When it comes to the Irish Civil War, there is little more evocative in the popular memory than the provisional government’s formal policy of enacting executions of captured republicans. We have discussed the course of the conventional war, the death of Michael Collins, the National Army’s COIN operations in general and more focused ways, but so much of the pro-Treaty experience of the war comes back to the powers handed to the military to summarily judge and then shoot IRA members deemed worthy of shooting. Beginning in November 1922 and continuing all the way to the summer of the following year – after the war had ended – the list of executions is not even the totality of the issue, as it does not include the multitude of informal executions that occurred throughout the period, some of which I will cover in greater detail later. The question is why the provisional government thought this policy necessary, if the argument they presented had any legitimacy and what kind of effect on the war the executions actually had.
First, a little background. The death of Collins may not have resulted in enormous reprisals in the short-term, but its impact on the provisional government leadership was significant. Kevin O’Higgins, the Minister for Home Affairs, perceived by many as being the true driving force of government policy, was particularly vehement that a harsher stance had to be taken against the IRA: that they should be treated as criminals engaged in unlawful rebellion against the legitimate ruling power, and not as lawful combatants. The bounce back of the republicans in the period of August to October, the increasing casualty count for the National Army and the major coups signified by the temporary taking of places like Kenmare, Ballina and Clifden, all contributed to others lining up behind O’Higgins’s thinking.
The Public Safety Bill gave the National Army wide-ranging powers to punish individuals as it saw fit, up to the point of a sentence of execution.

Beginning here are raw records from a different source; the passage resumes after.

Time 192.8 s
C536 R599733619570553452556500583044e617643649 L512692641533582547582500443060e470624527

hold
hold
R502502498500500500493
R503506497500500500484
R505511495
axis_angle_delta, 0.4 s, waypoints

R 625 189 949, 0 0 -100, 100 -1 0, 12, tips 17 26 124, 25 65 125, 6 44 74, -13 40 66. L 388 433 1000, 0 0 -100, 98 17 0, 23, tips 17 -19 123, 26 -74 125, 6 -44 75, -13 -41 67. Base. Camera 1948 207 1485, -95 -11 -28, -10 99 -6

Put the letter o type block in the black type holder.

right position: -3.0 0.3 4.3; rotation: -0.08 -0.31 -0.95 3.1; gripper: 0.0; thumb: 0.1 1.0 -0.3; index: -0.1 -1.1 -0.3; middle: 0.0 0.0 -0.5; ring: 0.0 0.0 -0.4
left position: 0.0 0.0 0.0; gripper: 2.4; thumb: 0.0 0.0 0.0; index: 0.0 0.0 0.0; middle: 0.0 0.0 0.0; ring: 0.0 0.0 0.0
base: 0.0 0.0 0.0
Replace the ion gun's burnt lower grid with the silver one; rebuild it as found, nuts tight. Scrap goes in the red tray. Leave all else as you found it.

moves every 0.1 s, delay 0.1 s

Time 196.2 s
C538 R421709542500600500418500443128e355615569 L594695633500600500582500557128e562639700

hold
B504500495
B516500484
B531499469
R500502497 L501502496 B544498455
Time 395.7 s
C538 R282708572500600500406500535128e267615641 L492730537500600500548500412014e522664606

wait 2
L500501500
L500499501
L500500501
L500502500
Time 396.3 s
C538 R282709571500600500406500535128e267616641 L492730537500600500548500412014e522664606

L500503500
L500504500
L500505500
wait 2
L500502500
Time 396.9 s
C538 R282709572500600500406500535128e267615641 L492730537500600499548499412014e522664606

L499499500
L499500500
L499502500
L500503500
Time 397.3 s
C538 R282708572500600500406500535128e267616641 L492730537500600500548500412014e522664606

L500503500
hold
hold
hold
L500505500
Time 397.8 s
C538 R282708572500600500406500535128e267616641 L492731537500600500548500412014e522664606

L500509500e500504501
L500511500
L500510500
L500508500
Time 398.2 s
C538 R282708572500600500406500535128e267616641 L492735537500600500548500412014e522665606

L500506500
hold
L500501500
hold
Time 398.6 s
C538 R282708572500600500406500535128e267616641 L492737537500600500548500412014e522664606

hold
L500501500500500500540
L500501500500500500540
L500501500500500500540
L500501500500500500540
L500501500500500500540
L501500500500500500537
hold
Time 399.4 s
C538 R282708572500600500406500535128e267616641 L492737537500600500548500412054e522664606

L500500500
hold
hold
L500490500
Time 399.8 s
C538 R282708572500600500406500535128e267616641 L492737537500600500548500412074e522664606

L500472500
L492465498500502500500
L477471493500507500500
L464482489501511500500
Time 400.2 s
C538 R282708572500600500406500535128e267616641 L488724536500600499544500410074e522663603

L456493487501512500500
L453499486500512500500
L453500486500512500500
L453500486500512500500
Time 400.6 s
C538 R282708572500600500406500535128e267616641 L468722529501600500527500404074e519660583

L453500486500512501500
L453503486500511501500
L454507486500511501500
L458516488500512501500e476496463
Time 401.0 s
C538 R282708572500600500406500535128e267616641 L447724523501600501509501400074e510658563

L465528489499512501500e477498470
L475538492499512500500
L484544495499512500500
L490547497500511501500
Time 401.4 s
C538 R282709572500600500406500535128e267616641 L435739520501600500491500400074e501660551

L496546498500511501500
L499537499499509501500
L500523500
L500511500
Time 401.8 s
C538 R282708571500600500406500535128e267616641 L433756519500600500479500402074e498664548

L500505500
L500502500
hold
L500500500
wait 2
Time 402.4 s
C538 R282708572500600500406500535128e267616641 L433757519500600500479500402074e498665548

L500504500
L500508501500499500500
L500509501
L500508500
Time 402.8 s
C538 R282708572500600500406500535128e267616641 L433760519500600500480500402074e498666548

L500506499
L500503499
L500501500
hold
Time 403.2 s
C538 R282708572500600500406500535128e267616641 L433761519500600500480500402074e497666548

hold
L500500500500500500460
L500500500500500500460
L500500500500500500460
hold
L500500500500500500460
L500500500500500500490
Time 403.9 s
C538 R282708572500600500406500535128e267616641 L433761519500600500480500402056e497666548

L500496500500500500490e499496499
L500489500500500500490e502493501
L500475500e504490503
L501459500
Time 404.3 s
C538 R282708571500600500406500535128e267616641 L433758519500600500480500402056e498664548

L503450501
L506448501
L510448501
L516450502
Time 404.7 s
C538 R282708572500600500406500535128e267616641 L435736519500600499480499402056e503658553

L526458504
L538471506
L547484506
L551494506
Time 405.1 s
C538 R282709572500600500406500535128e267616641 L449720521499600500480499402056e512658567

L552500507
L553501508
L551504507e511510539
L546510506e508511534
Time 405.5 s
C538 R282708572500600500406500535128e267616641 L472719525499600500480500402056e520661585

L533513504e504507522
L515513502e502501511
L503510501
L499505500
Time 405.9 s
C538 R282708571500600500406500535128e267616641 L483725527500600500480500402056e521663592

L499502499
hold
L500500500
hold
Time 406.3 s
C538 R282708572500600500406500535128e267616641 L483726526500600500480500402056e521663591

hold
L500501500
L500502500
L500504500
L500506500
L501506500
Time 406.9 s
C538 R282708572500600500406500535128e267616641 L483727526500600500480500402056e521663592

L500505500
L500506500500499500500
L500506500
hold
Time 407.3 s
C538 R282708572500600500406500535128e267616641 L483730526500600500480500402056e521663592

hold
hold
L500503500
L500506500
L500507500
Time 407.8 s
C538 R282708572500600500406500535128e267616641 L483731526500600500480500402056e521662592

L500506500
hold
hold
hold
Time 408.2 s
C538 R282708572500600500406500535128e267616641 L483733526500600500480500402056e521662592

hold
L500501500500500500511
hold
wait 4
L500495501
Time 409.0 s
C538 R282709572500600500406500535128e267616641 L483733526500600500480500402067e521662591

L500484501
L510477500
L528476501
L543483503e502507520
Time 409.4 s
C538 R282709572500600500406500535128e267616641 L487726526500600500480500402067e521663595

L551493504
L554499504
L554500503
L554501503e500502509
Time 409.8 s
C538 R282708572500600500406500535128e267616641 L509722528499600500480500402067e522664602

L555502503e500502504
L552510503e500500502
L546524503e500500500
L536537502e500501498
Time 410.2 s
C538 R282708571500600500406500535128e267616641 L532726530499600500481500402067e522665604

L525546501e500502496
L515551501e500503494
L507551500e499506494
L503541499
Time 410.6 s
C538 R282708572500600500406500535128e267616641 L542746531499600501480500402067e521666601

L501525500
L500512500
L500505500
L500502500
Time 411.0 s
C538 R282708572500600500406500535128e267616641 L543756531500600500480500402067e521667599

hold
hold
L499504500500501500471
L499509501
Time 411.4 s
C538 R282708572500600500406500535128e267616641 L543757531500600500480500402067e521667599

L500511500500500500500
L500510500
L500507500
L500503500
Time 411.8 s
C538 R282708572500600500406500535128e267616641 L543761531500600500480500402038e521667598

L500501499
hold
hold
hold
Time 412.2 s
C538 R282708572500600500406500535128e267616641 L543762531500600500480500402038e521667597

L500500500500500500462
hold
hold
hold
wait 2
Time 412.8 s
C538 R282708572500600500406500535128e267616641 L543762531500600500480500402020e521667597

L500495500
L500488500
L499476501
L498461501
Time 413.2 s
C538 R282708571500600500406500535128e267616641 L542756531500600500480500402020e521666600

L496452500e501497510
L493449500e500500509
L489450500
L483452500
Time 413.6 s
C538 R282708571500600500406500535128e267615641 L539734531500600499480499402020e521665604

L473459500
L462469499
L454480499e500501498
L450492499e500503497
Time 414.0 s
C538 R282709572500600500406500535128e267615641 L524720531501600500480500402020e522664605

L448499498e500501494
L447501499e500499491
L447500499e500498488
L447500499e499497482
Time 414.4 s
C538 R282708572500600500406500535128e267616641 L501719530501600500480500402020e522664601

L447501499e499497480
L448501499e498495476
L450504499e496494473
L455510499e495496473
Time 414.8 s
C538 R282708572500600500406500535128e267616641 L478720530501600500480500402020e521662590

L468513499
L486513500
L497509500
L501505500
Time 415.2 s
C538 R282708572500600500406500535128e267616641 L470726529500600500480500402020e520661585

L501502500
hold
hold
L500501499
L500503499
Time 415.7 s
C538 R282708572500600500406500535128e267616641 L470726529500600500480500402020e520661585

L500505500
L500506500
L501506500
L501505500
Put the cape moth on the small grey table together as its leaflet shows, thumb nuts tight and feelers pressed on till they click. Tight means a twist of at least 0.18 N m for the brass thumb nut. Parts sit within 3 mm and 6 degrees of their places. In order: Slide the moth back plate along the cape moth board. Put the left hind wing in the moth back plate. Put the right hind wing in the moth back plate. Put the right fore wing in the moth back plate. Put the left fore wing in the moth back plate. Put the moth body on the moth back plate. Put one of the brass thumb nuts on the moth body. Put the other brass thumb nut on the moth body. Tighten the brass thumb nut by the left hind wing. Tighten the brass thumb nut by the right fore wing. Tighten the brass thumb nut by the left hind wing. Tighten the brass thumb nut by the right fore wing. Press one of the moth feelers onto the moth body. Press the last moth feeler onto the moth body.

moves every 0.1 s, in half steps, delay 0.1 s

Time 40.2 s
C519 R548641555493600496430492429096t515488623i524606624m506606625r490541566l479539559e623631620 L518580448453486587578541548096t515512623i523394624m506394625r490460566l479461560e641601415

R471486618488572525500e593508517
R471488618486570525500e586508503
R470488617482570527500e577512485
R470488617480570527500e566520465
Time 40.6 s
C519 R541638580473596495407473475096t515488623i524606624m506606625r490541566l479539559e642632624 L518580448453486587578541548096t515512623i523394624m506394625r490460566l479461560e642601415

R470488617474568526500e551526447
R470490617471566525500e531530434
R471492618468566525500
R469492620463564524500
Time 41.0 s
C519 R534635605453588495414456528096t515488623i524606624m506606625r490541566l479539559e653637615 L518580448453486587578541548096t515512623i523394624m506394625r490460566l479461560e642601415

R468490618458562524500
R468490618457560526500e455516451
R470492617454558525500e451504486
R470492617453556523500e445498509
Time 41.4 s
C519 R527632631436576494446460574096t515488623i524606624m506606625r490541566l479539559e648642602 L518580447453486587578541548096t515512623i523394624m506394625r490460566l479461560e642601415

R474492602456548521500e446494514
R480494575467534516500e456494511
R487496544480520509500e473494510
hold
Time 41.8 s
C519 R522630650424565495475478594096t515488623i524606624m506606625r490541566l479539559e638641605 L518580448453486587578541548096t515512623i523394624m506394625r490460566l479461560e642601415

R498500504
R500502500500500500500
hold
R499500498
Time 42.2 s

The offences for which this may be possible were wide-ranging too: possession of unlicensed firearms or explosives, looting property, arson and “aiding and abetting” attacks on the forces of the provisional government. The first charge was particularly important, as it widened the net to include not just Volunteers in arms, but anyone who was willing to help them store ammunition or explosives. The terms of the Bill would later be expanded still further to include those found guilty of carrying messages for the enemy, for desertion from the National Army or aiding in escape attempts.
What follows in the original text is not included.